El poder tradicional funciona como un juego en un tablero de ajedrez. Y ganarle en urnas la partida para destituirlo es cuestión de jugar con la superpotencia de la conciencia. Su tablero tiene reyes que se niegan a pasar de moda (expresidentes y patrones sin programa de jubilación que piden idolatría); alfiles que controlan las jugadas (alcaldes, gobernadores, empresarios, altos cargos, contratistas y capataces de clientelas); peones dispuestos a batirse donde sea (gentes leales a reyes, alfiles y capataces).
Hacen jugadas de enroque: mientras un alfil paga cárcel, un pariente suyo lo reemplaza. La estructura que los sostiene es la de un poder colonialista, patriarcal y avaro, atado a redes y clanes históricamente vinculados a los partidos Liberal y Conservador, con total dominio de unas élites convencidas de que tienen el histórico derecho a saquear, violentar y vivir del botín del Estado.

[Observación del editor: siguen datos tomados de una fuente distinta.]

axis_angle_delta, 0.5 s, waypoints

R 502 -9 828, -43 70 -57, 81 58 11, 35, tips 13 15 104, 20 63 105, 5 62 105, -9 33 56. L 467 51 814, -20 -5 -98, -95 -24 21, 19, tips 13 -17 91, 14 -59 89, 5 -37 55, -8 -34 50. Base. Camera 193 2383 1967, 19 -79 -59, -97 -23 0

Con la nueva Constitución ajustaron la estrategia de poder fraccionando en partes los partidos sin abandonar la esencia. Fueron paulatinamente apareciendo Cambio Radical, Mira, Justos y Libres, Salvación Nacional, Centro Democrático y otros, orientados a apropiarse del poder local descentralizado y a refundarse en la elección popular de alcaldes y gobernadores. En cada tablero se repiten los apellidos de la familia del rey tipo López, Gavirias, Gómez, Santos, Pastranas, Uribes, Valencias e ibídem los alfiles regionales. Los reyes definen en qué momento y quién puede o no ser candidato, sucesor o tener éxito en cargos y mandados.
Con el fraccionamiento también florecieron empresas electorales de negocios varios, formadas por inversionistas devotos que ponen (apuestan) un capital para luego recibir beneficios pagados con cargos, coimas y contratos, entregados por los ganadores. Los cientos de candidatos al Congreso (Cámara y Senado), al entrar al tablero del poder tradicional, aceptan mantener y defender el perverso modelo y, como soldados, cumplen con la obediencia debida del mandato de élites; su brújula no es la Constitución, sino la voluntad de su rey en el tablero.

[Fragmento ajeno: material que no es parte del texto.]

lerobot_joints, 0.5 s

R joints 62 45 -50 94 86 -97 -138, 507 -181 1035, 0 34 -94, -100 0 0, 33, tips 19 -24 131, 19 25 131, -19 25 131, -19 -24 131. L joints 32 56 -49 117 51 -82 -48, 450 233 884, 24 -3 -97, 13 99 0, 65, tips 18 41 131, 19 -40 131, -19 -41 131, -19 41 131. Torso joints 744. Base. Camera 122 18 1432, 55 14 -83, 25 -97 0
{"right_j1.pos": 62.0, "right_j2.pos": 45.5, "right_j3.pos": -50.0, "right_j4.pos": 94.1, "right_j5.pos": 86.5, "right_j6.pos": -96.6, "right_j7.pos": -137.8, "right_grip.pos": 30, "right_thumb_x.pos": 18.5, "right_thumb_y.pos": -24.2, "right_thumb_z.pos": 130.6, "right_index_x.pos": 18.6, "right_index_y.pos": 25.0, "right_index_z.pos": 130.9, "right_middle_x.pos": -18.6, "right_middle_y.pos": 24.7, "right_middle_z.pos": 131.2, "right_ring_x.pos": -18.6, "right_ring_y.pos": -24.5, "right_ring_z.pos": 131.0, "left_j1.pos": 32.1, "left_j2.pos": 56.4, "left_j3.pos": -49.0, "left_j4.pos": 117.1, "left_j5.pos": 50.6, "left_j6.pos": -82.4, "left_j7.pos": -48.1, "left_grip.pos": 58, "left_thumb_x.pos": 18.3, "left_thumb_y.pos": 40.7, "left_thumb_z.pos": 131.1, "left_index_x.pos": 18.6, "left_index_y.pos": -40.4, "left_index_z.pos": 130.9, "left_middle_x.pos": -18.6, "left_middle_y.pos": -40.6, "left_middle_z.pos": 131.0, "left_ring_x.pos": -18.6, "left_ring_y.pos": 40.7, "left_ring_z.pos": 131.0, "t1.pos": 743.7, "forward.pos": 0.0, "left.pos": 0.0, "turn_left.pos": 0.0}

Esta condición los hace corresponsables del destino trágico provocado por las élites desde las guerras civiles del siglo XIX, donde devastaron la economía, profundizaron la concentración de tierras y vendieron a Panamá. En el siglo XX organizaron una estructura de altísima concentración de tierra y pasaron la página de la violencia que dejó 300.000 asesinados y luego medio millón más, 120.000 desaparecidos y 10 millones de víctimas del conflicto armado.
El sistema estructural de corrupción es su pilar de reproducción de desigualdad y saqueo. La memoria recuerda la venta o robo de la flota mercante, ferrocarriles, banca pública, Reficar, Foncolpuertos, el desfalco a la salud, Odebrecht y la contratación amañada de acueductos y comida escolar. Todo esto junto a la parapolítica, falsos positivos, chuzadas y una estructura tributaria regresiva que beneficia lo privado sobre lo colectivo.
El gobierno de las élites se refleja en hospitales inconclusos, municipios sin agua potable y universidades desfinanciadas, sin que ningún presidente o ministro haya enfrentado penalmente un juicio por traición a la patria o detrimento patrimonial. Y como si nada pasara, cada candidato (alfil) sigue la matriz que llama al desprecio por lo popular. Estos clanes familiares, sin ética ni vergüenza, tratan de lograr, a última hora y como sea, “ganarse” los votos para seguir manteniendo intactos sus privilegios.